Setelah semua selesai, mereka kembali ke kamar mereka untuk memeriksa kembali barang-barang yang akan mereka bawa pulang ke Indonesia.
"Kenapa Ayah tiba-tiba mengajak kita semua kembali ke Indonesia?. Apa urusan Ayah di sini sudah benar-benar selesai?" tanya Leny setelah mereka berdua berada di kamar.
"Bunda gak mau loh sampai kejadian seminggu yang lalu terluang lagi. Seperti yang terjadi pada tempat ini beberapa hari yang lalu. Apa lagi kalau sampai ada yang kenapa-kenapa pada hotel ini" ucap Leny menjelaskan.
"Bunda tenang saja.
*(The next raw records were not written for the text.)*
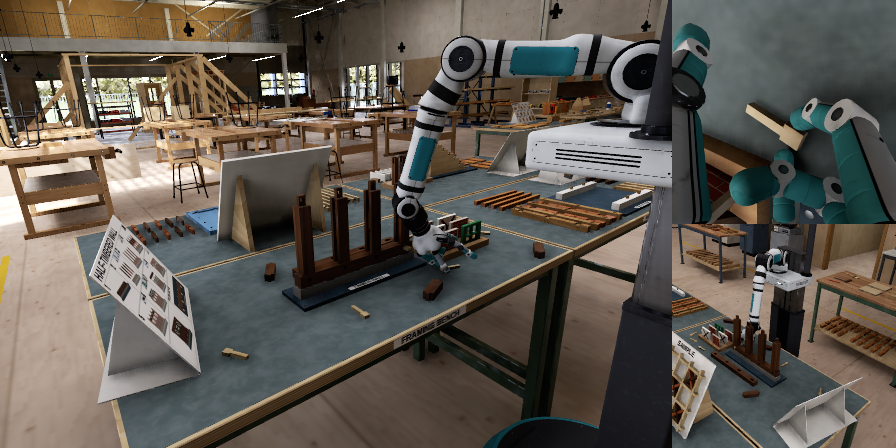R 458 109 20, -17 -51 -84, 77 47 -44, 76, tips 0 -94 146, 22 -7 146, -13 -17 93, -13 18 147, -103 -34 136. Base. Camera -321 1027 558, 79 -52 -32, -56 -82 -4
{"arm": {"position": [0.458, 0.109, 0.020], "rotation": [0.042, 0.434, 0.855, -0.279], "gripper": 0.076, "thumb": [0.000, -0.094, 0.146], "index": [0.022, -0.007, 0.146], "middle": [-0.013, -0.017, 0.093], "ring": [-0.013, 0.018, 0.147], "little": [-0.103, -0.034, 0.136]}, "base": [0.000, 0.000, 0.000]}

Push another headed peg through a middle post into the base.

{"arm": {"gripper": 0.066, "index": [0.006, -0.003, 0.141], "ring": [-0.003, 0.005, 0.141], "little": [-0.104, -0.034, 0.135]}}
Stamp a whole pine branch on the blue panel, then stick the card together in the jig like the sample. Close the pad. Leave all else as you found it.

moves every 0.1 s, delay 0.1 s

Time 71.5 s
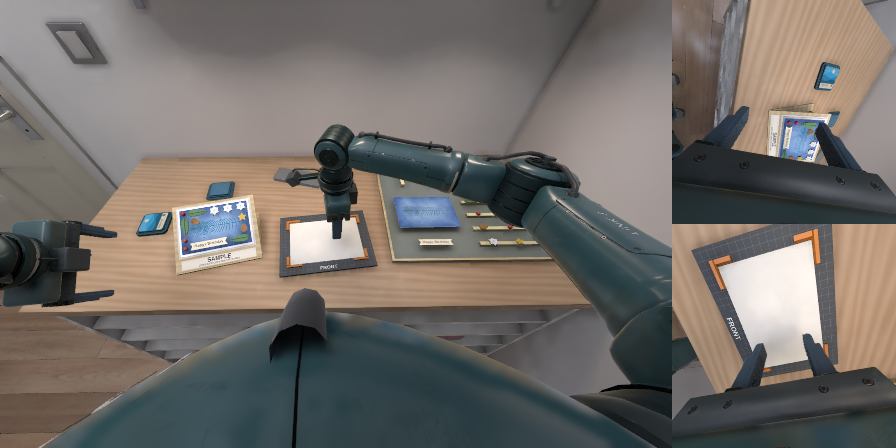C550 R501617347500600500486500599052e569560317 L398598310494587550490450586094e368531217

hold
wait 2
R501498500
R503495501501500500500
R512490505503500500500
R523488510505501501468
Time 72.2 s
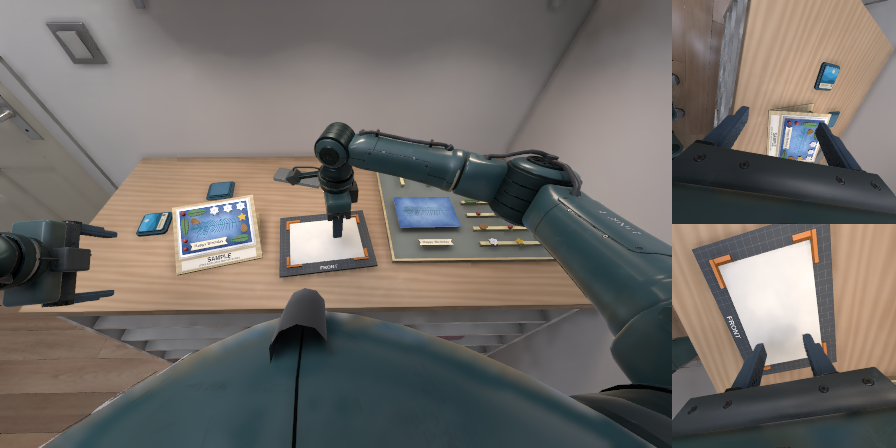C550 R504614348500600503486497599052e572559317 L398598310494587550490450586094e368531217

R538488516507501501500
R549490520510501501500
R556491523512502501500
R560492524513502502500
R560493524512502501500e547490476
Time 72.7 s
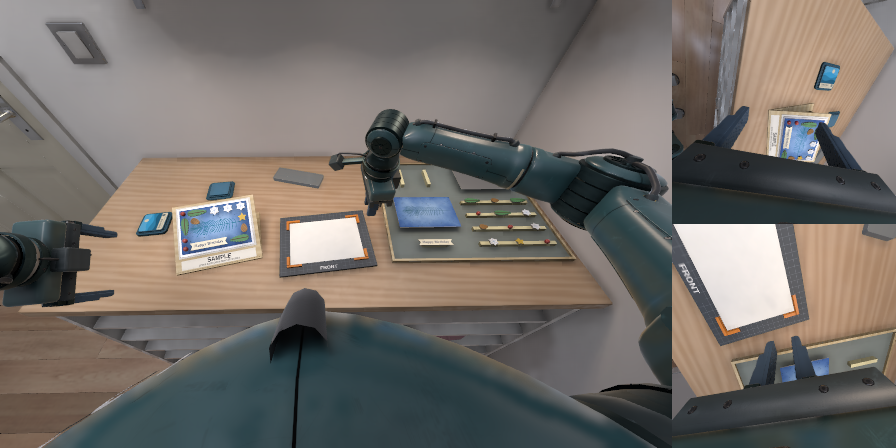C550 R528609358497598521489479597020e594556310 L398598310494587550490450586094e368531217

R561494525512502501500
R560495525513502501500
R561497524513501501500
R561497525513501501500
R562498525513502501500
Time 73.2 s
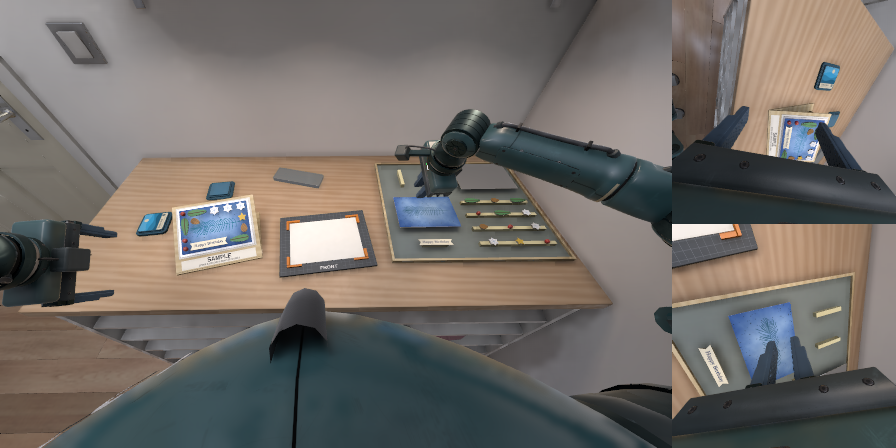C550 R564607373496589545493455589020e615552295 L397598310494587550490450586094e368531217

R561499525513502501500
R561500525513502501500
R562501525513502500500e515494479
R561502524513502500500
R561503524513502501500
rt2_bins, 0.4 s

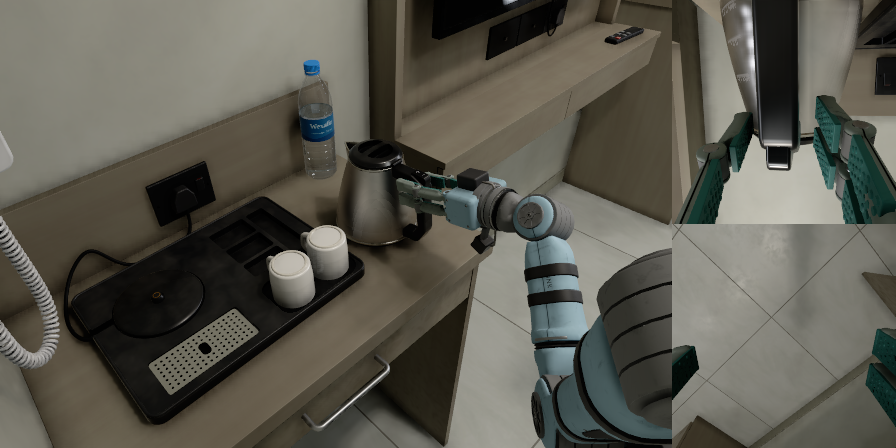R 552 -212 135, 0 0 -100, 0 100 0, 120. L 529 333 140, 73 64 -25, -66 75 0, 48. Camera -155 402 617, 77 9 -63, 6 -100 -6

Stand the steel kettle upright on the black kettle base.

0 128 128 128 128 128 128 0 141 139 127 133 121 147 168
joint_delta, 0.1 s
Pasti tidak akan ada yang berani lagi untuk membuat kekacauannya di tempat kita ini" jawab Daniel sambil duduk di sebelahnya Leny.Lalu Leny menyandarkan kepalanya di pundaknya Daniel, dan Daniel hanya mengelus-elus kepala sang istri.
"Oh iya. Ayah belum menceritakan tentang Ayah yang secara tiba-tiba mendesak kita untuk cepat-cepat kembali ke Indonesia" ucap Leny dengan posisi masih bersandar pada pundaknya Daniel.
"Ini juga masih ada hubungannya dengan dunia bawah tanah Honey" jawab Daniel.
"Maksud Ayah, ini semua ada hubungannya dengan Dark Shadow ?" tanya Leny meyakinkan dan di anggukan oleh Daniel.
"Memangnya ada apa suamiku?" tanya Leny semakin penasaran.
"Ada sebuah geng atau kelompok yang dulu terkenal dengan pengedar dan penjual barang-barang obat terlarang serta dalam perdagangan manusia, di dunia bawah tanah ini" jawab Daniel menjelaskan.
"Ha?!, kok ada ya manusia yang tidak memilik hati nurani seperti itu pah" jawab Leny ikut geram.
"Apa nama kelompok mereka yang tidak memiliki rasa kemanusiaannya " tanya Leny penasaran.
"Harimau berdarah" jawab Daniel
"Padahal, 8 tahun yang lalu ada pertempuran besar antara Dark Shadow melawan Harimau berdarah, dan Ayah pikir Dark Shadow sudah berhasil untuk membuat mereka musnah. Namun ternyata sebagian dari mereka masih ada yang hidup dan bersembunyi di negara Indonesia. Ayah takut mereka semua akan melanjutkan bisnis lama mereka.